U.S. home-builders are feeling slightly less confident in their sales prospects, but their overall sales outlook remains favorable.
The National Association of Home Builders/Wells Fargo builder sentiment index, released Monday, slipped to 53 this month, down two points from 55 in February. Though it’s the third consecutive monthly decline for the index, readings above 50 indicate more builders view sales conditions as good rather than poor.
Labor shortages, a dearth of available land parcels cleared for new-home construction and tougher mortgage-lending standards weighed on builders’ confidence this month, said David Crowe, the builder group’s chief economist.
“These obstacles notwithstanding, we are expecting solid gains in the housing market this year, buoyed by sustained job growth, low mortgage interest rates and pent-up demand,” Crowe added.
Despite the increasingly favorable economy, home sales have been sluggish so far this year, after a lackluster 2014.

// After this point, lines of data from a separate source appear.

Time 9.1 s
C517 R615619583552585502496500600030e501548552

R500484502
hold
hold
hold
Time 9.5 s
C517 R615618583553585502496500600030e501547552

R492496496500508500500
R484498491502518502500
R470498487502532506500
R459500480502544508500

Sales of new U.S. homes were basically flat in January, slipping 0.2 percent from the previous month to a seasonally adjusted annual rate of 481,000. Sales climbed 5.3 percent from a year earlier, when harsh winter weather caused home-buying to stall.

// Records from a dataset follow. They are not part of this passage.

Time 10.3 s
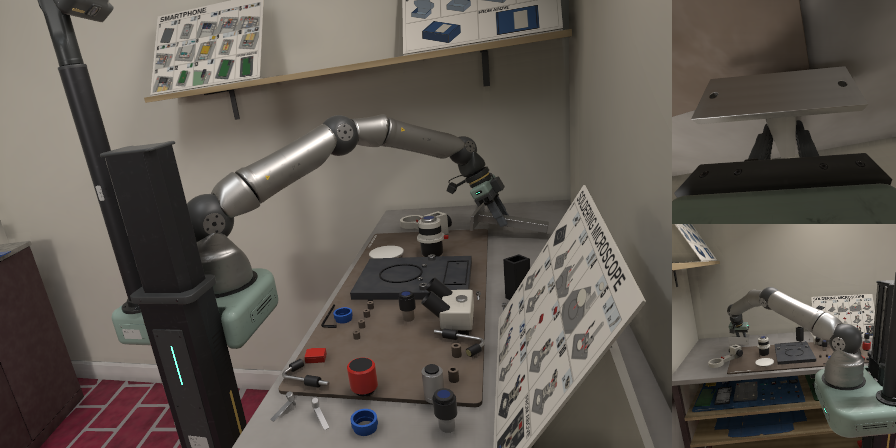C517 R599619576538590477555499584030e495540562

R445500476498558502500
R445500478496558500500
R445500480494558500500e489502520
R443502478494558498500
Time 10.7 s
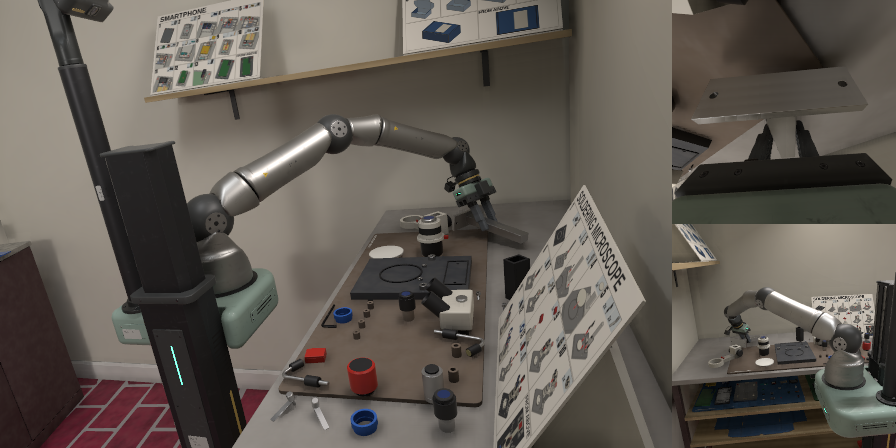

Still, lower mortgage rates and job gains over the past year are among the factors pointing to stronger sales this spring buying season, traditionally the peak period for home sales.
Mortgage rates remain near historic lows. The average 30-year fixed mortgage rate was 3.86 percent last week, according to mortgage giant Freddie Mac. A year ago, it stood at 4.37 percent.
Meanwhile, employers have stepped up hiring. The economy added a solid 295,000 jobs last month, helping to bring down the national unemployment rate to a seven-year low of 5.5 percent. More Americans earning paychecks should eventually push home sales higher.
The latest NAHB index was based on responses from 346 builders. Its measure of current sales conditions fell three points to 58, while a gauge of traffic by prospective buyers declined two points to 37. Builders’ outlook for sales over the next six months held steady at 59.
Though new homes represent only a fraction of the housing market, they have an outsized impact on the economy. Each home built creates an average of three jobs for a year and generates about $90,000 in tax revenue, according to NAHB data.